A swollen yellow sun illuminated a purple colored sky above. Skyscrapers, some hundreds of stories tall, surrounded her in all directions with great elevated thoroughfares for ground vehicles winding between them. But they were unusable, and had been for a long time. Entire spans had collapsed to rubble. The windows of the giant buildings were either masked by dirt or missing completely. Thick brown vines crept up their sides, their tendrils now permanently intertwined with the supporting structures. Avians spiraled about the higher floors, roosting in the abandoned ruins.
Wind caused Tali's lavender cowl to flap against her faceplate. Her eyes fell on an old-style billboard beside the highway ramp in front of her. The digital advertising panels had long been deprived of power, but the printed sign still displayed is original, faded message. A quarian family sat around a table filled with fruits, meats and bread, their faces free from any filtration apparatus, their hair flowing freely from their heads. They beamed happily at one another while a shiny white geth platform refilled the glass of the smiling mother. In the background another platform stood at a kitchen sink full of dirty pots and pans. Printed in Khelish above them all read the words "Let us do the work for you!"

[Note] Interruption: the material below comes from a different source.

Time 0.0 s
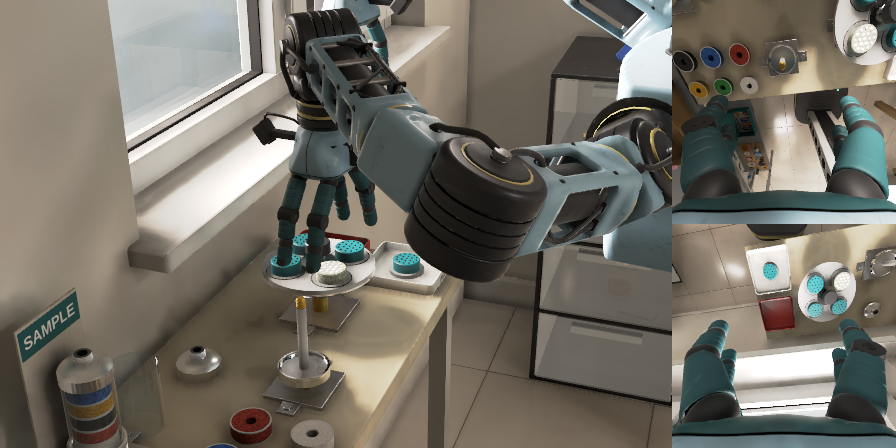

Tali slid from Blue's hands to collapse on the ground, her legs tangled beneath her.
The geth platform looked at the immobile creator sitting at its feet. Swirls of dust blew around them and through the streets of the dead city. It queried the entire collective. What should they do next? The creator's vital signs were all at extreme levels, but her cognitive activity had dropped to nothing. Lacking direction from either Tali or the collective, Platform Two sat next to the quarian to await consensus.